Cette Dodge Challenger de 700 ch venait pour une simple vidange… un employé n’a pas résisté à l’envie de l’essayer
Une simple vidange a viré au cauchemar pour le propriétaire d’une Dodge Challenger SRT Hellcat. Un employé est parti rouler avec la voiture avant de l’accidenter.
Dans la tête de Robert Hill, la journée devait être banale : déposer sa Dodge Challenger SRT Hellcat chez le concessionnaire, patienter le temps d’un passage à l’atelier, repartir avec une voiture en parfait état. Il est finalement reparti sans voiture du tout, après qu’un employé de la concession est parti rouler avec son bolide et l’a détruit.
Le plus douloureux pour ce propriétaire américain, ce n’est pas seulement de voir son coupé de plus de 700 ch finir en épave, mais aussi de se retrouver empêtré dans un bras de fer avec la concession sur l’indemnisation. Car l’entretien n’était qu’un entretien de routine, sans que rien ne laisse présager un tel scénario.

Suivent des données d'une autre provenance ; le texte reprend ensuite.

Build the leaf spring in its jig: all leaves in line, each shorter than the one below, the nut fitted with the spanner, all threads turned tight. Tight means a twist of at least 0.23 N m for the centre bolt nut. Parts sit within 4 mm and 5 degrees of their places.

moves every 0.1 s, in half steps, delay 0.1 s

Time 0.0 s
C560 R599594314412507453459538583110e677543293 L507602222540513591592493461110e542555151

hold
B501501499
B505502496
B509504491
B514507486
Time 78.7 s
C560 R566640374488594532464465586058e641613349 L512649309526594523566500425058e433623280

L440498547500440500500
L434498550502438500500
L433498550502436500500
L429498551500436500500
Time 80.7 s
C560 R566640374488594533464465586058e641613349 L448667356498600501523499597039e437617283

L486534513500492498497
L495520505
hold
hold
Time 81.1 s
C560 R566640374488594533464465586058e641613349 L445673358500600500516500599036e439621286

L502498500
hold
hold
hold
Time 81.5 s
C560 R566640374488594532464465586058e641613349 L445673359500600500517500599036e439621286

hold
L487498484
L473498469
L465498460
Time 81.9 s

Une Dodge Hellcat de collection laissée pour une simple vidange
Le 3 juillet 2026, Robert Hill confie donc sa Dodge Challenger SRT Hellcat Jailbreak Last Call 2023 à la concession Matt Bowers Chrysler Dodge Jeep Ram de Baton Rouge, en Louisiane. Au programme, rien de plus spectaculaire qu’une vidange d’huile et un changement de filtre, des travaux qui ne nécessitent normalement aucun essai sur route par un technicien.
Ce modèle fait partie du programme "Last Call", qui regroupe les ultimes séries produites en 2023 avant l’arrêt de la Challenger thermique. Sous le capot, un V8 6,2 litres compressé développe 717 ch et un couple massif, propulsant la voiture de 0 à 100 km/h en 3,4 secondes et jusqu’à 325 km/h, uniquement aux roues arrière.
Six heures d’attente, une dépanneuse et une offre inattendue
Ce jour-là, le propriétaire passe près de six heures dans la salle d’attente de la concession, sans imaginer ce qui se joue dehors. Quand la Challenger réapparaît enfin, c’est sur une remorque : l’avant est pulvérisé, phares, calandre et pare-chocs arrachés, organes mécaniques à nu, après un accident survenu alors que la voiture se trouvait sous la garde du garage.
Au lieu de promettre d’emblée un remboursement à la valeur réelle de ce modèle de collection, la concession lui propose d’acheter une autre Hellcat au prix catalogue, en lui "offrant" la suppression de sa surcote de 25 000 dollars, environ 21 000 €. Le rapport de police réclamé à plusieurs reprises ne lui est pas transmis et la direction locale prend la défense de son employé.
Bad buzz, assurances et vos recours face à un garage fautif
L’histoire ne reste pas longtemps entre les murs du garage. Robert Hill la raconte sur Facebook, des créateurs de contenu auto la relaient et dénoncent la gestion de la concession. Face à la colère en ligne, un haut responsable de Stellantis le contacte et le groupe Matt Bowers présente des excuses, en discutant avec les assurances d’une offre d’indemnisation.
L’offre proposée reste pourtant inférieure à l’apport qu’il avait versé pour l'achat de sa Hellcat, ce qui l’éloigne de son projet immobilier. "Je ne peux tout simplement pas accepter un accord qui me ferait reculer dans la réalisation de mes objectifs", écrit-il. Dans ce type de situation, la responsabilité civile du professionnel et son assurance doivent, en principe, couvrir le dommage ; mieux vaut exiger le rapport de police, conserver tous les échanges, prévenir sa propre assurance et, si besoin, se faire accompagner par un avocat ou une association de consommateurs.